A leccecronaca.it ha spiegato poi il significato del titolo della rassegna settimanale del venerdì sera.

 

‘Ntina Rosa è una donna di Minervino che, nel 1907, scrive tre lettere di competenza letteraria e amorosa. Scrive al proprio amante e amato. Libera, assurdamente libera, dalla campagna del Sud, zolle di feudo e patriarcato, padrona delle lettere e di una passione che sa realizzare.
– Come l’avete scoperta?
– Una sera che ci sentivamo un po’ persi e senza nome, qualcuno iniziò a leggere “Mio Liliaceo… firmato ‘Ntina Rosa, campagna del Sud”.
Fu una deflagrazione, una rivelazione…
– Ci spieghi meglio…
– Sentiamo che è Lei a portare luce. Ci ritroviamo nel suo nome, nella libertà, nelle radici assolate. E così da ‘Ntina Rosa nasce Rosantina, Campagna del Sud, il nome che ci siamo dati.
La storia di ‘Ntina Rosa e del rocambolesco ritrovamento delle sue tre lettere d’amore, fra le pagine di un dizionario di francese usato acquistato in un mercatino di Torino, è stata raccontata da  Francesco Pasca nel suo libro ‘Il gesto.

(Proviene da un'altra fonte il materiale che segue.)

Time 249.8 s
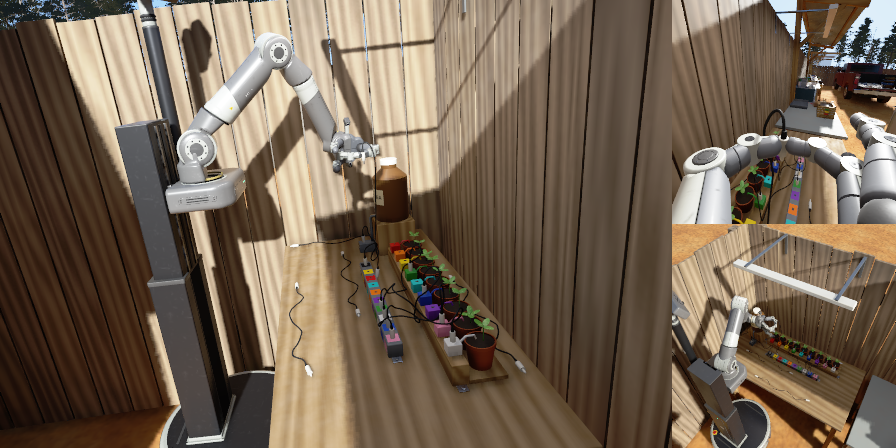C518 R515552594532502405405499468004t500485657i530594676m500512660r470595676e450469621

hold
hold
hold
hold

Giano: idea di fili senza spessore’, Lupo editore.
 

– Chi sono i più assidui frequentatori di ROSANTINA, CAMPAGNA DEL SUD, gli habitué   diciamo? Ci può fare qualche nome?-

– Sono tantissimi, potrei citare almeno trenta nomi e storie diversissime, tra cui molti poeti, artisti, viaggiatori, accomunati dalla lettura e dall’ascolto. Una professoressa di chimica che interpreta pitture e fotografie, un artista contadino e poeta, avvocate e avvocati poeti e cultori degli scrittori contemporanei, un emigrato dal nord, scrittore, che è ritornato al sud per ritrovarsi, una restauratrice che cura le foto dei post sulla nostra pagina FB, un’amante delle poesie francesi, un giovane scrittore e chef girovago che ad ogni ritorno a Lecce viene a leggere con noi, una fotografa che coglie lo spirito di chi legge e ascolta in ritratti sapientissimi (sue le foto della mostra tenutasi nell’estate del 2020 nel chiostro dell’ex Convitto Palmieri, di cui riproduciamo una qui sotto, ndr), un ecologista con accento londinese, un cantante poeta con il cappello…E tante e tanti altri ancora…

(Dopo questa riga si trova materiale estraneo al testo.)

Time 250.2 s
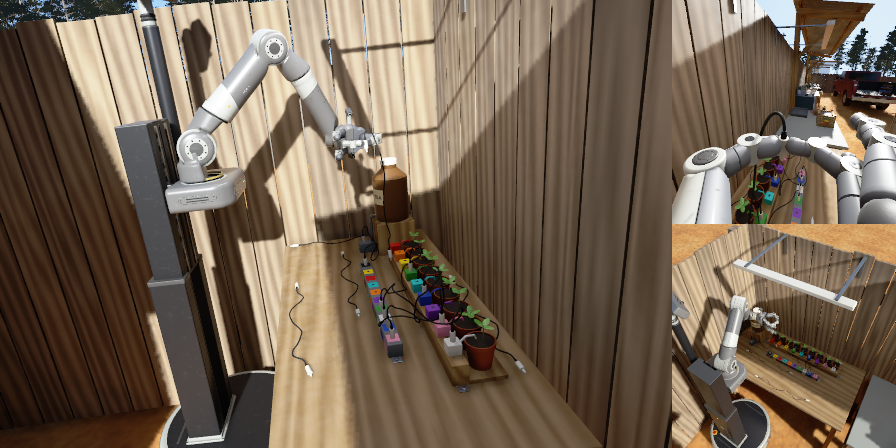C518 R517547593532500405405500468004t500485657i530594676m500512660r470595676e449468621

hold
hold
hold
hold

– In Italia in genere si legge poco e male, si sa. Tutti i tentativi fatti finora, di qualunque tipo, per alzare la media e il livello, sono più o meno malamente naufragati…Come mai?

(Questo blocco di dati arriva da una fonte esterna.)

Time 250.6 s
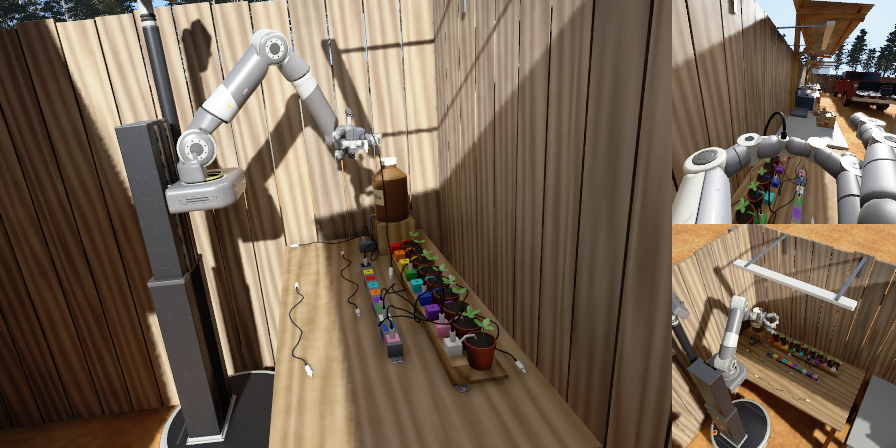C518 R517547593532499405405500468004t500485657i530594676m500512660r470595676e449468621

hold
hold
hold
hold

Perché anche in Italia il libro ha subito un processo di mercificazione, e in competizione con altri più veloci e feroci mezzi tecnologici, qui, più che in altri paesi, è risultato perdente. Ma non è perdente la parola scritta, segno dell’eros, della vitalità persistente, che i nostri incontri testimoniano. Lo constatiamo ogni venerdì sera: le parole segnate con l’inchiostro, lette, ascoltate, riaccendono il desiderio del racconto, dell’ascolto del suono. E i giovani poeti e scrittori e nuovi amanti dell’ascolto che transitano e vivono in queste latitudini non sono pochi.

 
Sì, forse, per abituarsi, o riabituarsi al piacere della lettura, non c’è modo migliore che partecipare a serate come questa di venerdì scorso.
Non fa caldo, non fa freddo, si sta bene, pure quando arriva, fresca e leggera, quella carezza della sera.
Le ore passano veloci. Ma il tempo pare essersi fermato, fra una poesia di Rilke e un brano di Pasolini.
Dalle tavolate limitrofe, all’aperto, del locale, qualcuno ogni tanto butta uno sguardo di curiosa incredulità. Lo struscio per il gomitolo di strade del centro storico in cui si tuffano famiglie e comitive – ed è bella, questa Lecce che vive anche di notte e a tutte le stagioni – è senza soluzione di continuità.
Ogni tanto qualche ragazza dal look esagerato rallenta e si ferma nei pressi.
Una di loro, in modalità strafiga, di passaggio a passeggio, ad un certo punto rimane immobile e  trattiene il fiato, mentre ascolta.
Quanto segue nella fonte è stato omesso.